Sunday, September 20, 2009

New York Health Care Workers Resist Flu Vaccine Rule

Defer to the experts, because, you know, they're experts, and they'll tell you vaccines are good too. No wait...

    NY Times -

    When she cleans the rooms of patients with swine flu symptoms, Jana Newton, a housekeeper at Maimonides Medical Center in Brooklyn, has to suit up for her own protection in a mask, gloves, gown and hairnet.

    But she still does not want the one thing that would give her a far better defense — a flu shot.

    “Some people’s immune system is good, like me,” Ms. Newton said. “I’ve been here five years and never been sick. Why mess with something that’s not broken?”

    She is not alone. Across the country, federal health officials say, only about 42 percent of all health care workers get an annual flu shot. That is little better than the overall national average of 33 percent and far below the 65 to 70 percent rate for the elderly.

    That’s why the emergency regulation adopted this summer by the State Health Department making all hospital, home health and hospice workers get seasonal and swine flu vaccinations was a startling and radical step.

    No other state or city health department has such a rule. Local unions reacted angrily, saying they had not been consulted.

    Joel Shufro, executive director of the New York Committee for Occupational Safety and Health, a coalition of 200 union locals, said the change was presented to them “as a done deal” on Aug. 17. His coalition is still debating suing to stop it, he said.

    The unions do not oppose vaccination “but we oppose a mandatory program,” he said. “This is: ‘You don’t get the shot, you’re fired.’ ”

    Some prominent health experts, however, were delighted.

    Dr. Julie Gerberding, the former director of the Centers for Disease Control and Prevention, called New York’s move “a big deal.”

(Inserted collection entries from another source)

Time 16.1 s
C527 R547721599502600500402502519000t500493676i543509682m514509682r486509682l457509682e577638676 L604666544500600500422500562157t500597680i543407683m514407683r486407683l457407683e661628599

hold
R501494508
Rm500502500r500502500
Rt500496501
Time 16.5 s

    She had pushed for years for mandatory vaccinations — not just to protect health care workers, she explained, but to protect their patients, who are often aged, have weakened immune systems or are bedridden after surgery, which increases pneumonia risks.

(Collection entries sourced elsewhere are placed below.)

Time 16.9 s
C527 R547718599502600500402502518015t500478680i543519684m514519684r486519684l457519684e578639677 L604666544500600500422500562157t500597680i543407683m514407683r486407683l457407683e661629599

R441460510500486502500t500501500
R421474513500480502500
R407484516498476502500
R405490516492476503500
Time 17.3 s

    “We tried to market the idea, to push people, to educate,” she said. “But looking back, broadly speaking, we failed. It’s time to look at a more aggressive approach.”

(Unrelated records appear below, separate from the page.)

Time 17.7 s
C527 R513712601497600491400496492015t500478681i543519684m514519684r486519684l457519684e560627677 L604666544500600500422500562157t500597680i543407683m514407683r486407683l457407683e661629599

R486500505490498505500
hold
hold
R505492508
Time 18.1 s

    By contrast, her successor, Dr. Thomas R. Frieden, said last month that even though he expected a surge in swine flu deaths this winter and even though C.D.C. guidelines give health care workers first priority for the new vaccine, he would not push to make vaccinations mandatory.

    “This is just not the right flu season to take this on,” said Dr. Frieden, who previously was the New York City health commissioner.

    C.D.C. experts said there was just too much confusion this year, with the logistical difficulties of getting both seasonal and swine flu vaccinations to workers and the fact that the swine flu vaccine is still being tested, to risk a fight over the issue now.